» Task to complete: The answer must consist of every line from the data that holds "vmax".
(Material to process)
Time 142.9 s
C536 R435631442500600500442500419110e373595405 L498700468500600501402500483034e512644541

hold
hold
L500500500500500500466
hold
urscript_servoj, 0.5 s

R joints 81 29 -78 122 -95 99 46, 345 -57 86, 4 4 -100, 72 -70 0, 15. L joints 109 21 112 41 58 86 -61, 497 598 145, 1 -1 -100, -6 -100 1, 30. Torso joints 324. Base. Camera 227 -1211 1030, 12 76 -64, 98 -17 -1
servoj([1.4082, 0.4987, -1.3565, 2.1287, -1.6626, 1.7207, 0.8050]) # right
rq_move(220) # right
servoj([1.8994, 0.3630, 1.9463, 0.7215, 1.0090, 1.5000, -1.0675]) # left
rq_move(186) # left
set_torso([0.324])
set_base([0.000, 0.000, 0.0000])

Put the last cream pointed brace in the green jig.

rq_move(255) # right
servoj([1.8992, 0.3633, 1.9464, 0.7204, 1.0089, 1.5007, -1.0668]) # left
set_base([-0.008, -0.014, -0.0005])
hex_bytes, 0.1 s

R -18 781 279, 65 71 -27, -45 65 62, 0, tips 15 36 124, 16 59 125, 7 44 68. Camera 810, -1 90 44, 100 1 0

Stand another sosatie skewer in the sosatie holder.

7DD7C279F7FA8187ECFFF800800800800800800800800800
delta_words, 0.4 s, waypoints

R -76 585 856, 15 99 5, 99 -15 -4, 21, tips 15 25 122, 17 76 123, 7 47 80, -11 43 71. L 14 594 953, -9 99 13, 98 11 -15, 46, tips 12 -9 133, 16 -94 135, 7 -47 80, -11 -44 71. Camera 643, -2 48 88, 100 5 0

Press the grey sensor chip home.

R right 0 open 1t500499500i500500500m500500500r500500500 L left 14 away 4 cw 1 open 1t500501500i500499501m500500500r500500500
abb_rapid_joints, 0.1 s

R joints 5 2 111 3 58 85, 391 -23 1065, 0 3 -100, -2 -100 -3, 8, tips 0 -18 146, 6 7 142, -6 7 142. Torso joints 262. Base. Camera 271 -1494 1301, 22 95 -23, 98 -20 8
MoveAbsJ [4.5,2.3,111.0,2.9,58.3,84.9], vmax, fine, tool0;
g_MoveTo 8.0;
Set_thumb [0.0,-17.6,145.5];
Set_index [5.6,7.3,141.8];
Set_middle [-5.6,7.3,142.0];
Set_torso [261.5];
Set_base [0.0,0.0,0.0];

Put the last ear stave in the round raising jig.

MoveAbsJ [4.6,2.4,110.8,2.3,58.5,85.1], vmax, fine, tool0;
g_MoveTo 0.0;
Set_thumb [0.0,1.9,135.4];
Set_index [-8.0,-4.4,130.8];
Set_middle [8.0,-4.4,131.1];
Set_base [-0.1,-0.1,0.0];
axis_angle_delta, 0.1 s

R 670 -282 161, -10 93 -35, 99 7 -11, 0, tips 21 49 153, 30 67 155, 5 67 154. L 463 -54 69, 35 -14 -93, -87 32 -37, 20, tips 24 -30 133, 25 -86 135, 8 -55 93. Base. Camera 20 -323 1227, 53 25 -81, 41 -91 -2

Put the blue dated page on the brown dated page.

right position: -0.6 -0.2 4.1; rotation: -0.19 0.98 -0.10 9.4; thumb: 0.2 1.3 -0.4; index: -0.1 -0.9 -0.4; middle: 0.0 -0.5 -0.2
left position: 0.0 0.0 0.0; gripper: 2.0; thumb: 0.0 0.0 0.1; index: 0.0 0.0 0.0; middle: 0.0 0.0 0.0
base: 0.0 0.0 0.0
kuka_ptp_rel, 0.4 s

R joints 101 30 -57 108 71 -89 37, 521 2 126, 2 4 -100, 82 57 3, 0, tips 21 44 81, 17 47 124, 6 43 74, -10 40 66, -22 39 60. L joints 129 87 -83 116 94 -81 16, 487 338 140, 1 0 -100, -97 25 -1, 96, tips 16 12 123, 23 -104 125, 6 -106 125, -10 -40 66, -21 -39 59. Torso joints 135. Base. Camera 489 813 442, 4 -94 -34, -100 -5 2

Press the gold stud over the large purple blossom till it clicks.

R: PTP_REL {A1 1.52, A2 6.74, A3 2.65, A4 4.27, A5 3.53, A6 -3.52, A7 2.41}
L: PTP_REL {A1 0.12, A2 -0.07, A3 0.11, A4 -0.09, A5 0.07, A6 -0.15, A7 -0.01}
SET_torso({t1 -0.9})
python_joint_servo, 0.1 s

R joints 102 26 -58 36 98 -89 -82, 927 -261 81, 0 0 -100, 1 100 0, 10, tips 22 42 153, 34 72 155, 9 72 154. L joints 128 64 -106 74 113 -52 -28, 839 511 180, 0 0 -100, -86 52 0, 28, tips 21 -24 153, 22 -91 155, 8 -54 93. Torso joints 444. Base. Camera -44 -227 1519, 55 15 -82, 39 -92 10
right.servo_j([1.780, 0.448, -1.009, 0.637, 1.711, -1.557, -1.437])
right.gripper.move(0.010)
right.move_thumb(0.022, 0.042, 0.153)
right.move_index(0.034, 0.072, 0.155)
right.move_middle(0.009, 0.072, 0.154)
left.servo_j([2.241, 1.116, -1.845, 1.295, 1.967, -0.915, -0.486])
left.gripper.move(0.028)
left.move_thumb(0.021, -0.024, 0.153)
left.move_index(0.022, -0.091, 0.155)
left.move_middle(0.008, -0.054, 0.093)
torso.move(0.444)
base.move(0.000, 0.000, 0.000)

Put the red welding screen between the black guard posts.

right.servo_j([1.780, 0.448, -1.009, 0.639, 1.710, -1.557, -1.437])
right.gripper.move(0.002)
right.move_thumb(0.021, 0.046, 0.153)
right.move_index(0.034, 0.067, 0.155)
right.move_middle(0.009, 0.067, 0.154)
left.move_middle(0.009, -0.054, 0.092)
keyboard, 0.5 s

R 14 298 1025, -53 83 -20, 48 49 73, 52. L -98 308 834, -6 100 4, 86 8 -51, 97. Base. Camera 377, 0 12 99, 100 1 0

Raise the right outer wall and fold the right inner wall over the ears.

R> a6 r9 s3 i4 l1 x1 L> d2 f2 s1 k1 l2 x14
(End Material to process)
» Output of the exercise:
MoveAbsJ [4.5,2.3,111.0,2.9,58.3,84.9], vmax, fine, tool0;
MoveAbsJ [4.6,2.4,110.8,2.3,58.5,85.1], vmax, fine, tool0;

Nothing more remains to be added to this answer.